The meeting confirmed alignment on GeneVentiv’s IND-enabling development plan, encompassing both preclinical studies and CMC (Chemistry, Manufacturing, and Controls) strategy.
“This positive and constructive meeting with the FDA represents a key regulatory milestone for GeneVentiv,” said Damon Race, Chief Executive Officer of GeneVentiv Therapeutics.
“The Agency’s confirmation of our IND-enabling development plan validates the rigor of our scientific and manufacturing approach and provides a clear path toward first-in-human studies. With regulatory risk now substantially reduced, we are focused on advancing GENV-HEM to IND submission readiness.”

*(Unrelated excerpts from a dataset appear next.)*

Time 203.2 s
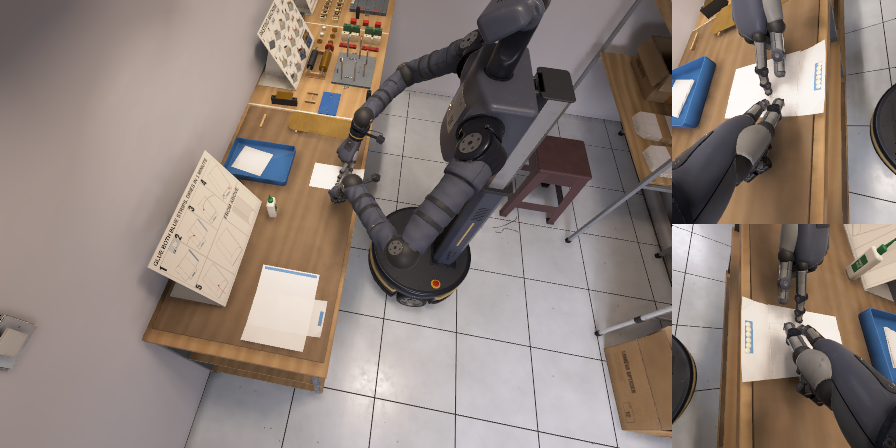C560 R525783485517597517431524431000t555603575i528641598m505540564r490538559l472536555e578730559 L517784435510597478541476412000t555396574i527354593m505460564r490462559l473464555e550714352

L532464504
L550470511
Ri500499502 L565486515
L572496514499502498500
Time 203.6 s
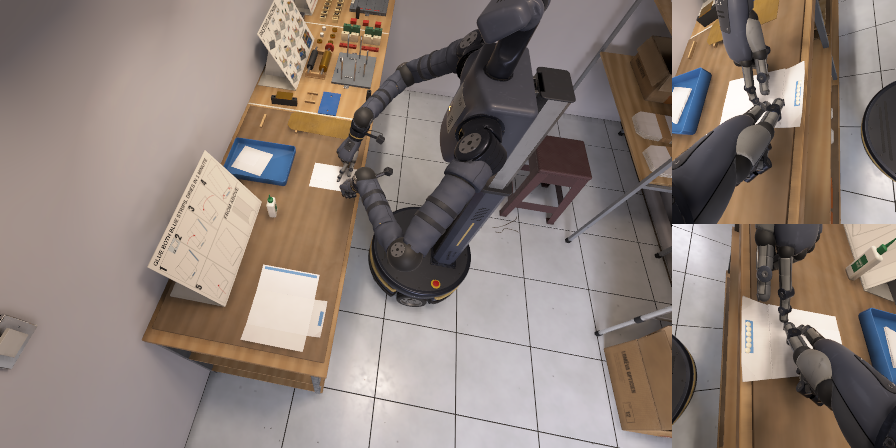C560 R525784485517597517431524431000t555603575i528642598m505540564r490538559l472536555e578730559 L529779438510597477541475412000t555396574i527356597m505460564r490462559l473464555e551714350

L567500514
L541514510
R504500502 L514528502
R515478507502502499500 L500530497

Dr. Paris Margaritis, Chief Scientific Officer, added, “We appreciate the FDA’s thoughtful engagement and early alignment on our development strategy. GENV-HEM has shown robust preclinical activity and the potential to meet the unmet needs of hemophilia patients through durable endogenous Factor Va expression.”

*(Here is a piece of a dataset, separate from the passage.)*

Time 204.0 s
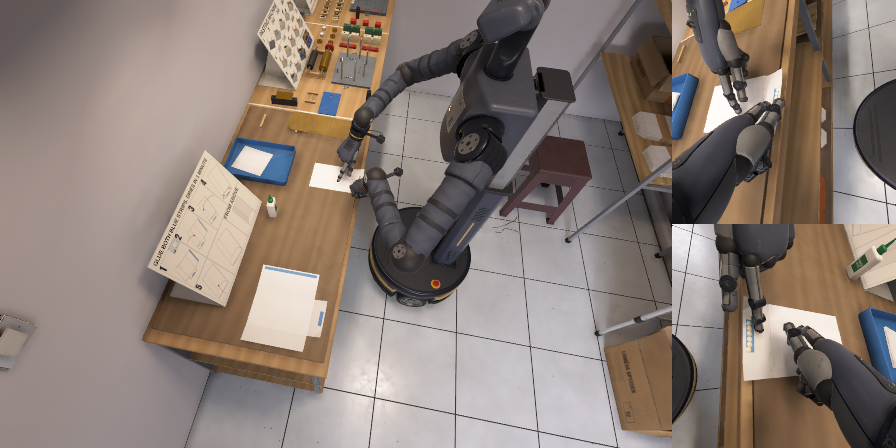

GeneVentiv plans to continue regulatory engagement as it progresses GENV-HEM through IND-enabling studies, with a Pre-IND meeting and IND submission targeted for 2026.
GeneVentiv Therapeutics is a biotechnology company developing transformative gene therapies for rare and serious diseases. Its lead candidate, GENV-HEM, is an AAV-based gene therapy expressing activated Factor V, designed as a one-time treatment for patients with Hemophilia A, including those with inhibitors. The company’s second program, GENV-002, is a dual-vector CRISPR gene-editing therapy for Pompe disease (Infantile and Late Onset forms), using a liver-depot strategy to enable systemic secretion of GAA.
GeneVentiv’s mission is to pioneer gene therapies that can reach all patients within a disease population, not just a limited subset.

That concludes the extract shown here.